– Трудный был день?
– Насыщенный.
– Вижу. Как ты ухитряешься?
«Дурное дело нехитрое», «хотел поближе к жизни», «так вышло». Последний вариант ответа, во всей своей незатейливой честности, трусости, был универсальным девизом Сашиной жизни – был бы девизом, если бы о нём не стыдно было сказать вслух. Потому что гласные девизы – они гордые, яркие, казовые, желательно на латыни или старофранцузском, «честью и верностью», «Богу и Государю», «без лести предан», или вот: «не поколеблет», – звучит же? – если и допускается в них нотка фатализма, то это фатализм с хорошей осанкой, «Твой есмь аз», «Бог моя надежда», не какая-нибудь малодушная размазня… толстый роман можно написать (что и было мастерски выполнено) про девиз Au Plaisir de Dieu… несложно вручить себя попечению богов, когда известно, что не ерунду на палочке вручаешь, не какую-то пакость, хлам, тряпку множественного – и стол протереть, и высморкаться, и коту по морде – назначения; даже если вдруг в глазах Бога французский герцог и такая тряпка равноценны, то как быть с самосознанием – тряпки, и притом вонючей… Остановись.
– Так вышло.
(Или: в те времена, времена девизов, и вонючие тряпки твёрдо знали, что их запах приятно щекочет Богу в носу. В XXI веке Бога обязали не принюхиваться, слово «тряпка» запретили, а вонь, во всём спектре, победили дезодорантами – есть же и моральные антиперспиранты, 48 часов POWER.)
– Сколько в Филькине воскрешённых?
– В самом городе немного, – не удивившись, сказал Расправа и стал натирать мелом кий и пальцы. – Крестьян по области раскидали, детей – по детдомам. Здесь те, кого на землю не спихнёшь: уголовники и умственного труда.

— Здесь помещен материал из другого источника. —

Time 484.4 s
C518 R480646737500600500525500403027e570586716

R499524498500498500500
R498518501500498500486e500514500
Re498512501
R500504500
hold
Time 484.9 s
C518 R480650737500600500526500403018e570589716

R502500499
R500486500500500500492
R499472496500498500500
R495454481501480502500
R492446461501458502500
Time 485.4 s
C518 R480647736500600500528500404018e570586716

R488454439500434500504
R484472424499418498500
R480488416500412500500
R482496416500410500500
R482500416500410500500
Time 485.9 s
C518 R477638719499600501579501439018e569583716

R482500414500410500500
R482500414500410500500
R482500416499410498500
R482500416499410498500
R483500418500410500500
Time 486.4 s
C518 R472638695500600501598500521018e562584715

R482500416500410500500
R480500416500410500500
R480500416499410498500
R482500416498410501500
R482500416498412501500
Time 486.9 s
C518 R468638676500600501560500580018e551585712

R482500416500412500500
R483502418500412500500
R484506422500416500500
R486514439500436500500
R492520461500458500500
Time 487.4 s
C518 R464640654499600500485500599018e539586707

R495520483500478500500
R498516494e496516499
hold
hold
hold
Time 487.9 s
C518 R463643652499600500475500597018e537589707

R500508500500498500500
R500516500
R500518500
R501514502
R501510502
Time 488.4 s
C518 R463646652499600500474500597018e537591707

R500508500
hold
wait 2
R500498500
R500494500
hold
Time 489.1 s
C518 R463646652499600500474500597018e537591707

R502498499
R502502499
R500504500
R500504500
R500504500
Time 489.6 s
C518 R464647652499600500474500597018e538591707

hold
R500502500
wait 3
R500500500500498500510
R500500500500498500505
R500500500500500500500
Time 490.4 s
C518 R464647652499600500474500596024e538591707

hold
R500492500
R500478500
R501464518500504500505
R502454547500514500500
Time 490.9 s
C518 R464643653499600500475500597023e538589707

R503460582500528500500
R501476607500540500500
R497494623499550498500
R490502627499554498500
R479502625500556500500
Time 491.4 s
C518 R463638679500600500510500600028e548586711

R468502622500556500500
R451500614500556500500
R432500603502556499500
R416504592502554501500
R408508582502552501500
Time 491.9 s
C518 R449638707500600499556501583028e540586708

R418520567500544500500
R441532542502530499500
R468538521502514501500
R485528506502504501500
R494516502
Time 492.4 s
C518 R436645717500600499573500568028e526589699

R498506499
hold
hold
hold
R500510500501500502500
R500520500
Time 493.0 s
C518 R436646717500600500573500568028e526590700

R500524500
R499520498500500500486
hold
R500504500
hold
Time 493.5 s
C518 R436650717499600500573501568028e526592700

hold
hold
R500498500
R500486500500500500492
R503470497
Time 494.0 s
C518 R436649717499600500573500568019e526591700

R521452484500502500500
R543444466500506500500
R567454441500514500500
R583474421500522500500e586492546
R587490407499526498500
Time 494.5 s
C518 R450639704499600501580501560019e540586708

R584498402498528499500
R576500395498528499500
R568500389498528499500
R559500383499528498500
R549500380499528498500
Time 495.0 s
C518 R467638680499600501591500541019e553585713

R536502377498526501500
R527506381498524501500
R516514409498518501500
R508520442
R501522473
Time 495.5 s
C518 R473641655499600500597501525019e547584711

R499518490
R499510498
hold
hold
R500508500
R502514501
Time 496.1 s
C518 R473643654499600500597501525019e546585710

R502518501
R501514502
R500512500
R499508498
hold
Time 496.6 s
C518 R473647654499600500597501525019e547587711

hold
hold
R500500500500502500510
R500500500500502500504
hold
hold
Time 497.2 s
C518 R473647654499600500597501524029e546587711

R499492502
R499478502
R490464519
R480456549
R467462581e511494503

– Уголовники-то откуда взялись?
Уголовники взялись из Москвы и Ленинграда, которые после введения паспортов зачищали от деклассированного и соцвредного элемента. (132 тысячи на 1933 год. Под этот замес угодил поэт Клюев). С потоком раскулаченных они попали на Обь и Васюган, в Нарымский край, и начальство на местах очень скоро принялось слать центральным властям взволнованные депеши о необходимости «прекратить посылку в Западную Сибирь рецидивистов-уголовников ввиду явной непригодности этих контингентов к условиям освоения Севера». Потому как крестьяне что: отрыли себе землянки, накопали кореньев – живут; с деклассированными этот фокус не прошёл. Не приспособленные к труду, на высылку «в тайгу», «за болота», «на кочки» они ответили побегами, убийствами, разбоем и «террором бандитских элементов». (Элементы грабили местное население, а оно избивало их дрекольем.) Попытались локализовать, и так, в частности, появился Смерть-остров, Остров людоедов: за месяц, с 18.05 по 18.06.1933 из шести тысяч человек две тысячи умерли по тем или иным… при расследовании одиннадцать человек были приговорены к ВМН за людоедство… по тем или иным причинам. («…Если бы эти прибывшие деклассированные были выселены не на остров, а на места, то их положение было бы лучше, но для местного населения это была бы могила».) В виде заключительной виньетки добавим, что местное население очень хорошо привыкло греть руки на ссыльных, пока ссылка оставалась неуголовной: политические, крестьяне и лишенцы.
– Откуда ты всё это знаешь?
– С людьми говорил.
– И как люди… реагируют?
– На что?
– Вообще.
– …
– Ты же не думаешь, что их тоже воскресили?
– Кого?
– Людоедов.
– Приветствую, мужчины.
Потом Саша думал, что Марья Петровна вошла в его жизнь громами и молниями, а полковник Татев – соринкой в глазу, которая сперва только раздражает, но очень быстро заслоняет собою всё. Саша посмотрел на Расправу. Расправа был как спокойный, благожелательный шкаф, и в нём за надёжной дверцей хранились порядок, здравый смысл, справедливость… может, конечно, и ствол лежит под стопкой отглаженных простыней, но это такой ствол, правильный.